Differences between company and sole trader/partnership accounts

There are a number of differences in the content of financial statements for companies: terminology used, tax, dividends and the content of the financial statements. I will briefly mention the differences here and then we will look at some of them in more depth in later posts.

Terminology

As we move from considering unincorporated entities (sole traders and partnerships) to companies, the accounting terminology differs to bring company accounts in line with accounting standards.

Tax in company accounts

So far, tax has not played a part in any of the accounting statements that we considered for sole traders and partnerships. This is because partnerships and businesses run by sole traders do not have separate legal personality, and therefore do not pay tax. The partners or the sole trader pay tax by reference to their own personal tax computations.

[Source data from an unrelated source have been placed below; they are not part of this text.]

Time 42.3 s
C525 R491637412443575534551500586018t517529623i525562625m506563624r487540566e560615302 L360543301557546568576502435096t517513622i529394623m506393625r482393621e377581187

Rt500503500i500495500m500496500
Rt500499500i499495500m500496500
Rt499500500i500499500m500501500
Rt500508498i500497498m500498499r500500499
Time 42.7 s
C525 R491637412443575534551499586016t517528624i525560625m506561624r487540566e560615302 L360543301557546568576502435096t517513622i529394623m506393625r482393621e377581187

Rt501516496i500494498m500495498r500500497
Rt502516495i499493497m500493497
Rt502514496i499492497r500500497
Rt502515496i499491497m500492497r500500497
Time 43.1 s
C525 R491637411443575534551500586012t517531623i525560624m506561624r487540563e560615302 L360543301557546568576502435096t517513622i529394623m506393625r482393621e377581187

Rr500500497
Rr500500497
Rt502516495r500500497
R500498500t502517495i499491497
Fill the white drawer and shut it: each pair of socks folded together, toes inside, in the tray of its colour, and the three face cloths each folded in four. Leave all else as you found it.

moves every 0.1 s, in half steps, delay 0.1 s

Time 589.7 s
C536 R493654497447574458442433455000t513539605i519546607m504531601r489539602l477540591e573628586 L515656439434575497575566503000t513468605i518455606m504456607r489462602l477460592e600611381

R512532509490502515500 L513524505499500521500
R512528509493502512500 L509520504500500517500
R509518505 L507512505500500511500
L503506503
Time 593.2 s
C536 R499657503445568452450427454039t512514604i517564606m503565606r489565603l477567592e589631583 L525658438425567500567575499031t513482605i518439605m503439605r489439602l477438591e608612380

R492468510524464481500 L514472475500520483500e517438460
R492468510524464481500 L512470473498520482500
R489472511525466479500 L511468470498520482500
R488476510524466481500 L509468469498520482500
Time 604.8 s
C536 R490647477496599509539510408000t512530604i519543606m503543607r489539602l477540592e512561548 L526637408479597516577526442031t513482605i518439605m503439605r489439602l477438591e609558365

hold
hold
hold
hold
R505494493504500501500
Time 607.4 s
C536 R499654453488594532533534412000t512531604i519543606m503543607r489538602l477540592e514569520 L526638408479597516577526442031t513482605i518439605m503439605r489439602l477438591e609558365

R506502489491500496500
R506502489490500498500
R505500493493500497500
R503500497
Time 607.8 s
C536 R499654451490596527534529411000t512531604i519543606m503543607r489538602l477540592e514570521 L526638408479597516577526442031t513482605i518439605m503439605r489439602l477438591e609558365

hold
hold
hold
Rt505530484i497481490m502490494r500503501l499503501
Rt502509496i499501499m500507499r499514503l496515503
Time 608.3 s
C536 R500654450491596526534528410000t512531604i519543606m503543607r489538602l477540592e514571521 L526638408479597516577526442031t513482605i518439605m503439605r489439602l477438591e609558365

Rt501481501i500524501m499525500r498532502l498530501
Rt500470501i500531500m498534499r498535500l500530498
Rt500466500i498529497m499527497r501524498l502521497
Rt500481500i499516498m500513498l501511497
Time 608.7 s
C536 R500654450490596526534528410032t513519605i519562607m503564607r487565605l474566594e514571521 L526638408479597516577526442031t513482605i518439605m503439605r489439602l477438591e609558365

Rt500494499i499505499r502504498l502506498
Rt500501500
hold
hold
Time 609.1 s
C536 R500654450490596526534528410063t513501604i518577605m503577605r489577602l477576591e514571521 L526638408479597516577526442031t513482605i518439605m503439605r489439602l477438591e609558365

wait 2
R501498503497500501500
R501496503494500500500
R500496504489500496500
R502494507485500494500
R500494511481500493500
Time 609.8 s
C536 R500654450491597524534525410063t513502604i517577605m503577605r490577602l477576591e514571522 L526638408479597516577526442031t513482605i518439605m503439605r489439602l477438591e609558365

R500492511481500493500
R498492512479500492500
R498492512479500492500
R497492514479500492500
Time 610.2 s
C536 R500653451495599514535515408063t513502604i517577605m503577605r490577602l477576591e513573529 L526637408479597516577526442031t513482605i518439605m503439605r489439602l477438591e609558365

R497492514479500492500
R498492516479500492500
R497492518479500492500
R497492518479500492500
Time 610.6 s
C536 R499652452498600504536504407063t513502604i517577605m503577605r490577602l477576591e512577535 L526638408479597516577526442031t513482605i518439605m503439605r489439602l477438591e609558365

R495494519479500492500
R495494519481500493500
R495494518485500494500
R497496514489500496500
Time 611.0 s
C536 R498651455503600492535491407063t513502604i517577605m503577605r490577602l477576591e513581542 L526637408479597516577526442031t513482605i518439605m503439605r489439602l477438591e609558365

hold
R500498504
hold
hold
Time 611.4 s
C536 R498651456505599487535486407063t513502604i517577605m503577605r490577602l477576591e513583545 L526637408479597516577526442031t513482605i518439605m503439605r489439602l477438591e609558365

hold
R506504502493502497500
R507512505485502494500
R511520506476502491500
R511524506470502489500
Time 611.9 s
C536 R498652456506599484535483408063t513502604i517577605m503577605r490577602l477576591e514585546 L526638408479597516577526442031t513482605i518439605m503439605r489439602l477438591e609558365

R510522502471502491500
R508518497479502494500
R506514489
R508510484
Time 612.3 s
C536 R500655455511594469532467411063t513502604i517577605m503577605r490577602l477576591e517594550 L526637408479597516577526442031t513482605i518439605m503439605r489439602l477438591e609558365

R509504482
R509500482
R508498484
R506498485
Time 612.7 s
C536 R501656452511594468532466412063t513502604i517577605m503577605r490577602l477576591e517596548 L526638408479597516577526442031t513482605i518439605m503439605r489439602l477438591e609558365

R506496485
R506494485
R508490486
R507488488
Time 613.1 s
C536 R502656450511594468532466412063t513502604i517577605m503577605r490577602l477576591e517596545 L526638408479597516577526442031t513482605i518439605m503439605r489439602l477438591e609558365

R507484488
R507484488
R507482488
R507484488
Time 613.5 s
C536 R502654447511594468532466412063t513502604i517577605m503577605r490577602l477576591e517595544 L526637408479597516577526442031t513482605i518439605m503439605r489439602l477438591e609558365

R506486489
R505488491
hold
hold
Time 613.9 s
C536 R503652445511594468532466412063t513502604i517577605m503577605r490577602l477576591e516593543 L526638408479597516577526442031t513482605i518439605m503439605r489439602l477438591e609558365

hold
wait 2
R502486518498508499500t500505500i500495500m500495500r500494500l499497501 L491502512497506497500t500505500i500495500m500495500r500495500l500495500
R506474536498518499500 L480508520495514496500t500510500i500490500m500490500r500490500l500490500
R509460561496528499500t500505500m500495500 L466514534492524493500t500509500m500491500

Companies however do have a separate legal personality, and as such, they must pay tax on their own account. In practice, therefore, the Profit and Loss Account of a company includes a statement of the tax the company should pay on its profits. This is corporation tax and will ultimately affect the profitability of the company.

Dividends

The owners of companies are shareholders and the shareholders’ return on their investment is the dividend that they may receive.

Like drawings that a sole trader takes from his business, a dividend is an appropriation of profits (after tax). It is not an expense of the business. In practice, dividends will usually appear in a financial statement called the ‘statement of equity’ (or ‘statement of changes in equity’) because they are transactions between the company and its shareholders. Dividends are also sometimes included in an addition to the Balance Sheet called the Statement of Changes in Equity (SoCiE). This shows profits brought forward and added to current year profits subject to any deductions for dividends. The resulting ‘Retained Earnings’ will appear on the bottom half of the Balance Sheet, showing the total profits carried forward to the next accounting period.

Capital accounts: the bottom half of the balance sheet

Company accounts follow a format which differs from those of sole traders and partnerships. The main difference relates to the bottom half of the Balance Sheet and this is due to the fact that the capital of a company consists of share capital, reserves and retained earnings.